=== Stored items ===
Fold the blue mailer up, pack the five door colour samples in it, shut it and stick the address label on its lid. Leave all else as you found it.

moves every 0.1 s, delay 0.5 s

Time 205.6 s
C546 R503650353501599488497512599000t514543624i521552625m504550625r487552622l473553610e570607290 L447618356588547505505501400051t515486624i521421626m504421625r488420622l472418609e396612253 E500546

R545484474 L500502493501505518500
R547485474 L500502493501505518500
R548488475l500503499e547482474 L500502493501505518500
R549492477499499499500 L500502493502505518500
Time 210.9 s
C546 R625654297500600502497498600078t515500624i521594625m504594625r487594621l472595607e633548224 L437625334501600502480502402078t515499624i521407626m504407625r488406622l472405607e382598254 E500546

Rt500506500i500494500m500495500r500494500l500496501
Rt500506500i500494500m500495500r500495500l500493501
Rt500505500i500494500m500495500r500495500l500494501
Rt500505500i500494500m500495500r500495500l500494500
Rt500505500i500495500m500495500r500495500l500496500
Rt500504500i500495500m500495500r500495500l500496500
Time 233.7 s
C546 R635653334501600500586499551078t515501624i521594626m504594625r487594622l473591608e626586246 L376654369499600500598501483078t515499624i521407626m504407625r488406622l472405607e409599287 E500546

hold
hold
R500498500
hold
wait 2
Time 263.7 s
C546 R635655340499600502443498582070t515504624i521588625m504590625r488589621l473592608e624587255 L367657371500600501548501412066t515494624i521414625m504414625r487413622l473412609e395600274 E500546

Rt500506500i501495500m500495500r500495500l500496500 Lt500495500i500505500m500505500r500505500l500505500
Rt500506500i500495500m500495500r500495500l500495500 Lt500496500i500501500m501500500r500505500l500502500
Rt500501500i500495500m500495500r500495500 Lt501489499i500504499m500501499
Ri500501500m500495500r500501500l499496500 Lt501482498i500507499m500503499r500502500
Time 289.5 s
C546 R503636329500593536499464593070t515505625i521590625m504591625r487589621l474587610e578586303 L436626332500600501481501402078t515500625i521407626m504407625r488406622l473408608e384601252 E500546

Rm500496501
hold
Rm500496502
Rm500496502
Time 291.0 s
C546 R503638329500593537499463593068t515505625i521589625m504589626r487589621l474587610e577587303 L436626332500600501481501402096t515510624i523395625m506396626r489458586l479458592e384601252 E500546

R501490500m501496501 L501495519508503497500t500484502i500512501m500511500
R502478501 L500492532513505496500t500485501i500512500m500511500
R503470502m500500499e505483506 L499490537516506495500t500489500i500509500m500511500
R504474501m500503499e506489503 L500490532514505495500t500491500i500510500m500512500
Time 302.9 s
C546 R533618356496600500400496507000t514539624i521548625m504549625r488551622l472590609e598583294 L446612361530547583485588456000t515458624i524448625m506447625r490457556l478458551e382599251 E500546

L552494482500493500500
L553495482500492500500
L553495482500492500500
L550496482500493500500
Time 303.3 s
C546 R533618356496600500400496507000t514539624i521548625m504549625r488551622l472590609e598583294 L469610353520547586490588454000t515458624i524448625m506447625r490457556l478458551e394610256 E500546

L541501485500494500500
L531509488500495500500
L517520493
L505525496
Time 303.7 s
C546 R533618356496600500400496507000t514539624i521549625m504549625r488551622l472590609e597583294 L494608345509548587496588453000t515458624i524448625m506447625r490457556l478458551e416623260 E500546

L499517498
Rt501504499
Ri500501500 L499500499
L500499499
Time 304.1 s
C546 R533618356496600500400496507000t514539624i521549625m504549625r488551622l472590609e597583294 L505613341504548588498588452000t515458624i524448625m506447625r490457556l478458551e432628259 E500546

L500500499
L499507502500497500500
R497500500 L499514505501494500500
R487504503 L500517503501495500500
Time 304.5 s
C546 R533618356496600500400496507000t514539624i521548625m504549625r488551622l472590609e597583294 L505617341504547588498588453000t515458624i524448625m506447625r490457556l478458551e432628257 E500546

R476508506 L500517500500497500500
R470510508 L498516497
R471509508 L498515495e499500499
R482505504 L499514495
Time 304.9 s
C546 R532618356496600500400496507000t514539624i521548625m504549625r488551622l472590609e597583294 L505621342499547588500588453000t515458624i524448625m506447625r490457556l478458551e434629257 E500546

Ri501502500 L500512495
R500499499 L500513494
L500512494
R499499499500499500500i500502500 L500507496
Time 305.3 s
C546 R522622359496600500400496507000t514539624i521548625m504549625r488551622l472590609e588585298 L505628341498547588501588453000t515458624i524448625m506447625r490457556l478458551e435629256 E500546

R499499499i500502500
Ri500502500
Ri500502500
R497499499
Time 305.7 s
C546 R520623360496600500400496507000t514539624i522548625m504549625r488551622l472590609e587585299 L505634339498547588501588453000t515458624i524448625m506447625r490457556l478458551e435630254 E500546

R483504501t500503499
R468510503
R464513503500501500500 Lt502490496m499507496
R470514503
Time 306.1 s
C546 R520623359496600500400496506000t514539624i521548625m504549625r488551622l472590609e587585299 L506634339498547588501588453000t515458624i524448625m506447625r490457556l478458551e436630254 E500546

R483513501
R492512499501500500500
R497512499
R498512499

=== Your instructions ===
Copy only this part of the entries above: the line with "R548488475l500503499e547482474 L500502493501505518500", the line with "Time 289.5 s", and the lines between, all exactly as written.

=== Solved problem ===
R548488475l500503499e547482474 L500502493501505518500
R549492477499499499500 L500502493502505518500
Time 210.9 s
C546 R625654297500600502497498600078t515500624i521594625m504594625r487594621l472595607e633548224 L437625334501600502480502402078t515499624i521407626m504407625r488406622l472405607e382598254 E500546

Rt500506500i500494500m500495500r500494500l500496501
Rt500506500i500494500m500495500r500495500l500493501
Rt500505500i500494500m500495500r500495500l500494501
Rt500505500i500494500m500495500r500495500l500494500
Rt500505500i500495500m500495500r500495500l500496500
Rt500504500i500495500m500495500r500495500l500496500
Time 233.7 s
C546 R635653334501600500586499551078t515501624i521594626m504594625r487594622l473591608e626586246 L376654369499600500598501483078t515499624i521407626m504407625r488406622l472405607e409599287 E500546

hold
hold
R500498500
hold
wait 2
Time 263.7 s
C546 R635655340499600502443498582070t515504624i521588625m504590625r488589621l473592608e624587255 L367657371500600501548501412066t515494624i521414625m504414625r487413622l473412609e395600274 E500546

Rt500506500i501495500m500495500r500495500l500496500 Lt500495500i500505500m500505500r500505500l500505500
Rt500506500i500495500m500495500r500495500l500495500 Lt500496500i500501500m501500500r500505500l500502500
Rt500501500i500495500m500495500r500495500 Lt501489499i500504499m500501499
Ri500501500m500495500r500501500l499496500 Lt501482498i500507499m500503499r500502500
Time 289.5 s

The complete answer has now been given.